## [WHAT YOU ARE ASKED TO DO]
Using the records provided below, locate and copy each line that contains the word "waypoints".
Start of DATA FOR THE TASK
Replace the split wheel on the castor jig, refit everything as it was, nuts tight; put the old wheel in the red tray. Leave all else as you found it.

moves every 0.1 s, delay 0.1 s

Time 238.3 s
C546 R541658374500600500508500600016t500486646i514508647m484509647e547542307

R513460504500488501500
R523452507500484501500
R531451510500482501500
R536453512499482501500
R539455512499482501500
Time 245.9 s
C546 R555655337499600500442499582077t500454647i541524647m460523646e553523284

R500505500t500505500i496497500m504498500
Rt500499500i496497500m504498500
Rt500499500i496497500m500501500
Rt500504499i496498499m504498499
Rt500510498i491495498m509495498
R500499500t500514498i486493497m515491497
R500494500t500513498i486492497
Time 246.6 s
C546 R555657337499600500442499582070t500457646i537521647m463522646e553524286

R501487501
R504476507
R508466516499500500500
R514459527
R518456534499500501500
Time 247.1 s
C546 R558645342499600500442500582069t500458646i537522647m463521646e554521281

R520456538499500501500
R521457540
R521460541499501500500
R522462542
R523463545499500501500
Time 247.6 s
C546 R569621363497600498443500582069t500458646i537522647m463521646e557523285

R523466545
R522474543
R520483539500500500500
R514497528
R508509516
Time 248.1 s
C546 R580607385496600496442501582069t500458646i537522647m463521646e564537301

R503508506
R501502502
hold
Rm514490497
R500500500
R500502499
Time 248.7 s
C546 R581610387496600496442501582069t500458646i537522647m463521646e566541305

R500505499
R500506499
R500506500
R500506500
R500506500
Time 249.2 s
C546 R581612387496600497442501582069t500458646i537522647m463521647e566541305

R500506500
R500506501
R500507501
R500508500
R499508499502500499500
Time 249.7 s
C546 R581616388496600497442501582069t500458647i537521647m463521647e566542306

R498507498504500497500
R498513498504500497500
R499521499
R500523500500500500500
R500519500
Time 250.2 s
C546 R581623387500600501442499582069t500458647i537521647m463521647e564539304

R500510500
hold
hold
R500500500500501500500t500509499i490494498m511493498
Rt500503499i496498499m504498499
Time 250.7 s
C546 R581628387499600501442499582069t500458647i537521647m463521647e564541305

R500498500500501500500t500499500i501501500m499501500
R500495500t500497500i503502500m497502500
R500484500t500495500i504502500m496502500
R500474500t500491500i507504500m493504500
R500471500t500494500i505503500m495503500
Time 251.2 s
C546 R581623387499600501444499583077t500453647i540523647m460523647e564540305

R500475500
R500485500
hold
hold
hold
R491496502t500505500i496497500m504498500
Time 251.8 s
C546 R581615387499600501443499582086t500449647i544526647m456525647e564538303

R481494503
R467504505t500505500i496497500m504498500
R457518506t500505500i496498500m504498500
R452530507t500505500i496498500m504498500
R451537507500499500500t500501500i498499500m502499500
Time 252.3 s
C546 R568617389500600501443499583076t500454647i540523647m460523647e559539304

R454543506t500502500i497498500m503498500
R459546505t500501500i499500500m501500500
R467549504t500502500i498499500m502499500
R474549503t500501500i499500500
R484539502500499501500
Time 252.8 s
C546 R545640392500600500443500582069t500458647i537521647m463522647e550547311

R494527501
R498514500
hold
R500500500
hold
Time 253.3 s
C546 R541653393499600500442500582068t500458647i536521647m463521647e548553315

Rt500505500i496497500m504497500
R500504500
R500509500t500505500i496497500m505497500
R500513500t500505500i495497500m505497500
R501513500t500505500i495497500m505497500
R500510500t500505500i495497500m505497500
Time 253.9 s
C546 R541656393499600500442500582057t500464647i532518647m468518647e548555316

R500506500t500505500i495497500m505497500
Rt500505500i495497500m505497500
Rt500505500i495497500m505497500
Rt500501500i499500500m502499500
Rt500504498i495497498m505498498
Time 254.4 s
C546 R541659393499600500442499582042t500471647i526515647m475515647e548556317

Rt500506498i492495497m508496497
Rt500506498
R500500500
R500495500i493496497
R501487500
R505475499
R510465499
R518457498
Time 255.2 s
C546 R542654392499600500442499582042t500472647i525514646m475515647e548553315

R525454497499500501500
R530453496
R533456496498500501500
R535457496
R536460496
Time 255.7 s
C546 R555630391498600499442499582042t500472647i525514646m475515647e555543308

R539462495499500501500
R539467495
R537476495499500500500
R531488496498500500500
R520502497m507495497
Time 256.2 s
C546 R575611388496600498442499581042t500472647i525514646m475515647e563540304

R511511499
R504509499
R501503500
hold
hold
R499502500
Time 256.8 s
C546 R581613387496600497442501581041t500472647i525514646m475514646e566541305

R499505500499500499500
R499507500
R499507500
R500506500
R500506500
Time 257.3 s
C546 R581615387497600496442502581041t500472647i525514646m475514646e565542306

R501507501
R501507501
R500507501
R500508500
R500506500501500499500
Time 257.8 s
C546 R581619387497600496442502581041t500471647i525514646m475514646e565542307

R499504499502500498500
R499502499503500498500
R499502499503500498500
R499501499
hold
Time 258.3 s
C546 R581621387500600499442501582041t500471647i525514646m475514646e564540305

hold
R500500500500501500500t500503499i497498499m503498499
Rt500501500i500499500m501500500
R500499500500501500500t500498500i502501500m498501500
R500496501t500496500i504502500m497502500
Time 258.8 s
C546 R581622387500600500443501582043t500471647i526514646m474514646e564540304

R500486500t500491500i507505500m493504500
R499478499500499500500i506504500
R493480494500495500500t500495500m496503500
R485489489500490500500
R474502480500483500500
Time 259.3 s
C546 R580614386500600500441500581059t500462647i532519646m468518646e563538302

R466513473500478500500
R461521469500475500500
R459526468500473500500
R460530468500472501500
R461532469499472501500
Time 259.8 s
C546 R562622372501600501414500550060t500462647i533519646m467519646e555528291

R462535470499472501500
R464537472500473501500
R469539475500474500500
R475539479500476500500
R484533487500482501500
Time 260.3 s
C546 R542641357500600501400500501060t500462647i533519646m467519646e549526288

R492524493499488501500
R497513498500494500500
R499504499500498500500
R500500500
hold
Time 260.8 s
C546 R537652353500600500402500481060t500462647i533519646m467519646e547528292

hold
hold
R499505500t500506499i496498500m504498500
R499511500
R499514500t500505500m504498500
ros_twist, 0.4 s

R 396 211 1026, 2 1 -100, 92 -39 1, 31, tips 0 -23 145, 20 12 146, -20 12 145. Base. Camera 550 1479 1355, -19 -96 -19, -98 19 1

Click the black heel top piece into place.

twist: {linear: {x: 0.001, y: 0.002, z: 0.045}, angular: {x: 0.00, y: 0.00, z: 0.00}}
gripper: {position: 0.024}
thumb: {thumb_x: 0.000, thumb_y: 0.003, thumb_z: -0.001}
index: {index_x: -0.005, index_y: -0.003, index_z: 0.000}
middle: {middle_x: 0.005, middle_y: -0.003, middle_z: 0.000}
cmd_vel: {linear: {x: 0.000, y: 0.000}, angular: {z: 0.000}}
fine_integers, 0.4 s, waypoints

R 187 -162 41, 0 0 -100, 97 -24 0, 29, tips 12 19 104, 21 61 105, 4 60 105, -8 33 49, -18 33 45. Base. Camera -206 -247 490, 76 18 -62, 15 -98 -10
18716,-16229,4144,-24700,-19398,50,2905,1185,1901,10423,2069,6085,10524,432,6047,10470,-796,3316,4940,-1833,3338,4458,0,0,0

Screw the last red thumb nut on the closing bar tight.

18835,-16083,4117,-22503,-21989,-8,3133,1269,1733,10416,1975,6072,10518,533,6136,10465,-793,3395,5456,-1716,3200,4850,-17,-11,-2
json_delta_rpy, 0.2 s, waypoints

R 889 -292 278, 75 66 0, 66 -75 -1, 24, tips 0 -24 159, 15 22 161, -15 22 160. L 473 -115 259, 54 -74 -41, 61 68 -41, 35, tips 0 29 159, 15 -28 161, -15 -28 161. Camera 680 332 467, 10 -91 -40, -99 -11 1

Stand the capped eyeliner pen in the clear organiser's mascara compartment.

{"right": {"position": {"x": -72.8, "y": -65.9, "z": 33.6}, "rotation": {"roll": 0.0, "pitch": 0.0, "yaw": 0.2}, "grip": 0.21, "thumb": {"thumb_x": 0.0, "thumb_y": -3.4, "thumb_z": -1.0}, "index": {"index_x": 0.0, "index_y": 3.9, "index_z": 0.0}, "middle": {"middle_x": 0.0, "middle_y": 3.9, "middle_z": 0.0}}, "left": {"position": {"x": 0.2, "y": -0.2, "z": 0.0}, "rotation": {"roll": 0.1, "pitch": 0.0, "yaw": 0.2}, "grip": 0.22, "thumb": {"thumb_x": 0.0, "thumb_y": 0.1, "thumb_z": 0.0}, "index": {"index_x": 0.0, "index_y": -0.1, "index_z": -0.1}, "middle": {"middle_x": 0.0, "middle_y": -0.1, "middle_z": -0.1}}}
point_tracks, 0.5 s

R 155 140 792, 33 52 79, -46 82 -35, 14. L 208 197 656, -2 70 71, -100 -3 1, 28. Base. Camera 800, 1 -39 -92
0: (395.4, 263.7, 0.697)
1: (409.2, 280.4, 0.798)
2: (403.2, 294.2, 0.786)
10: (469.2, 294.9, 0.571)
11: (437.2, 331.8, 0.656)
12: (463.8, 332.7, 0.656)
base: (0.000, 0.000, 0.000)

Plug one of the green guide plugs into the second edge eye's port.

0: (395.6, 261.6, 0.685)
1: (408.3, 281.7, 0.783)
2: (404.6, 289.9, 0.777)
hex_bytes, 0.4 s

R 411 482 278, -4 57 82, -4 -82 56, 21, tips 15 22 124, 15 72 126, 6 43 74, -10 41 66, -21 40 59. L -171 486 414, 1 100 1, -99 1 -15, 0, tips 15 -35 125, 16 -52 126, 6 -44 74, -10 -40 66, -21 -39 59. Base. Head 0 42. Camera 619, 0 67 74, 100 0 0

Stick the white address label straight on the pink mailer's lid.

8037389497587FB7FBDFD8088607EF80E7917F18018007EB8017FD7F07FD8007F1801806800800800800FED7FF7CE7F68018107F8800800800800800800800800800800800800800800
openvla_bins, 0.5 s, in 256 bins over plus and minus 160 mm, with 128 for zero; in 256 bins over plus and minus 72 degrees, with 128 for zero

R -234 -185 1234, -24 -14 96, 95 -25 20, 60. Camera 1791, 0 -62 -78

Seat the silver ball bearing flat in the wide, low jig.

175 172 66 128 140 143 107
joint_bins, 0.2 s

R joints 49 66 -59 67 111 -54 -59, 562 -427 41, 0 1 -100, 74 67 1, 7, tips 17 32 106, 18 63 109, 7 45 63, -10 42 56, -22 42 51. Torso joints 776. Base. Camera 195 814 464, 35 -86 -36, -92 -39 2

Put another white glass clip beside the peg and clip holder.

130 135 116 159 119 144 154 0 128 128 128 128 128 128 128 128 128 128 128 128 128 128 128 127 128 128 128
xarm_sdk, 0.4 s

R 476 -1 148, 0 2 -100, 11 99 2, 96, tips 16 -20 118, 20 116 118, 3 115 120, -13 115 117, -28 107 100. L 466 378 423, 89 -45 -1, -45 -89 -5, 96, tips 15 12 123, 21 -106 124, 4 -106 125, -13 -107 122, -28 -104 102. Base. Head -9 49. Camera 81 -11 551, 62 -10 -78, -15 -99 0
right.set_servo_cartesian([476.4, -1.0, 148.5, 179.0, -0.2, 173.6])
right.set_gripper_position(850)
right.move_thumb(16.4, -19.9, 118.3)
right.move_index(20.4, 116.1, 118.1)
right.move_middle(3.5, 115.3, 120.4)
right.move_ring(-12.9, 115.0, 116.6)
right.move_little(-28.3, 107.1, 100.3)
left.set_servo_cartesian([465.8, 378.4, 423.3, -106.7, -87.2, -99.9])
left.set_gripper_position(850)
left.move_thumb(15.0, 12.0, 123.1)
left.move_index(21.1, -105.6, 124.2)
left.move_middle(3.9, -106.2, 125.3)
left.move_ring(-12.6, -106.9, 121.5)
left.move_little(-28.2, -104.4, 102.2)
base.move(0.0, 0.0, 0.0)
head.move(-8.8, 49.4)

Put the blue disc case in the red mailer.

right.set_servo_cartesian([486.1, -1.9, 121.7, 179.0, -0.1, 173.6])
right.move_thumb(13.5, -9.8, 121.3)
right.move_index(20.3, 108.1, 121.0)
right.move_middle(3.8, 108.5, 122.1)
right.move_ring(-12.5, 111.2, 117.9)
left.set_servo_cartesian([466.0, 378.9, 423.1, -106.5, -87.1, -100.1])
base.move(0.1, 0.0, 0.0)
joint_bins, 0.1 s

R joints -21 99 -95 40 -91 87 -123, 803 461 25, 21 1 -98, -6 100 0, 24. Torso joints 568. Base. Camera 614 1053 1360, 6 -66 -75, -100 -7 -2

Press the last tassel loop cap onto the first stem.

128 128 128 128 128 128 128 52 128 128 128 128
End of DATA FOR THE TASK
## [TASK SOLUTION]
fine_integers, 0.4 s, waypoints
json_delta_rpy, 0.2 s, waypoints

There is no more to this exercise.